I come back to my point that opinions as deeply implanted as global warming (or gay marriage rights) are too important to their holders to be tackled by PR. It’s about a new social class creating its ideology. It may take a counter-ideology to defeat it - possibly one devoted to keeping the lights on, defeating poverty and raising the living standards of those suffering from current politics of austerity (We could call it “socialism”...)

Apr 13, 2013 at 12:29 PM | Registered Commentergeoffchambers

Geronimo “we are a rag tag army of individuals” I feel I ought to be building an escape vehicle out of scrap while chewing on a cigar ;-) Unfortunately we’re not in a TV series.

“In short we have embarked on a radical change in the way we produce our energy without an engineering feasibility study on technology, timescales and costs.”

That’s it exactly.

“We shouldn't need a PR company to help us expose this scandal, the press should be all over it like a rash, it's the story of the decade. But there's blanket silence on the issue.”

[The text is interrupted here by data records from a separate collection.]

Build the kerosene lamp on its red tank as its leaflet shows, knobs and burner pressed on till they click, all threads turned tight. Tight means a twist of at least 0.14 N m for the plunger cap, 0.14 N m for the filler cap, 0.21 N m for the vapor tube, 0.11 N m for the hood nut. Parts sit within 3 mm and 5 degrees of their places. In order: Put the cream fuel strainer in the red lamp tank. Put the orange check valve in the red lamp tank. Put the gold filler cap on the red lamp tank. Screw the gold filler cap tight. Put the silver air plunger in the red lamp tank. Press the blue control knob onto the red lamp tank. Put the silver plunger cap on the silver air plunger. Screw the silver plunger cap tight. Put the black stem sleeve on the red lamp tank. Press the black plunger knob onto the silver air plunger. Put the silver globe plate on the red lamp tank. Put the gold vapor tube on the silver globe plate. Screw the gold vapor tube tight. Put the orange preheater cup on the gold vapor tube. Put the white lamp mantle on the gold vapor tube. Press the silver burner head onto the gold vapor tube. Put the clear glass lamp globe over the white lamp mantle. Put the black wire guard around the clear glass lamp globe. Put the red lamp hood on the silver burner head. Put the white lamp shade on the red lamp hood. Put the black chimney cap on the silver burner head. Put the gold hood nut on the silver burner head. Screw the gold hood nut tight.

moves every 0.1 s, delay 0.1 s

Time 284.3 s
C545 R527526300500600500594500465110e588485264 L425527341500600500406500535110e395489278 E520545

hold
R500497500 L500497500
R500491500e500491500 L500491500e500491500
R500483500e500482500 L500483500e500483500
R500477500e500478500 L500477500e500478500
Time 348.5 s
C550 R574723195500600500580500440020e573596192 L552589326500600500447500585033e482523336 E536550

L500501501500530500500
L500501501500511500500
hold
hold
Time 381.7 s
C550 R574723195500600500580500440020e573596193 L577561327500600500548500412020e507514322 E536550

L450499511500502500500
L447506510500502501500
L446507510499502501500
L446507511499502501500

I can see why it happens though I’ve no idea how to fix it.

Apr 13, 2013 at 12:56 PM | Unregistered CommenterTinyCO2

This thread must be unique in the whole blogosphere for the number of people saying they don’t have the answer ;-)

Apr 13, 2013 at 1:23 PM | Registered Commentergeoffchambers

geoffchambers
Interesting that a country as avowedly socialist as France accepts the right to protest in the way so many did about gay marriage. I think three coach-loads went from our small area alone and there was at least one chartered train from the Lyon area.
The last mass protest in the UK was the Countryside Alliance and my spies tell me the only reason it wasn't banned was because the powers-that-be expected it to be a fiasco and ended up with egg all over everywhere!
Do you think anything similar to the French protests would be allowed now in the UK? Simply by organising a demonstration against gay marriage you could now be arrested for hate crime unless I've been misreading the papers.
As you say, substitute "global warming hysteria" for "gay marriage" and no further editing is needed. And then, of course, there are the attacks on press freedom ...
Every day I am more pleased then ever that I got the hell out.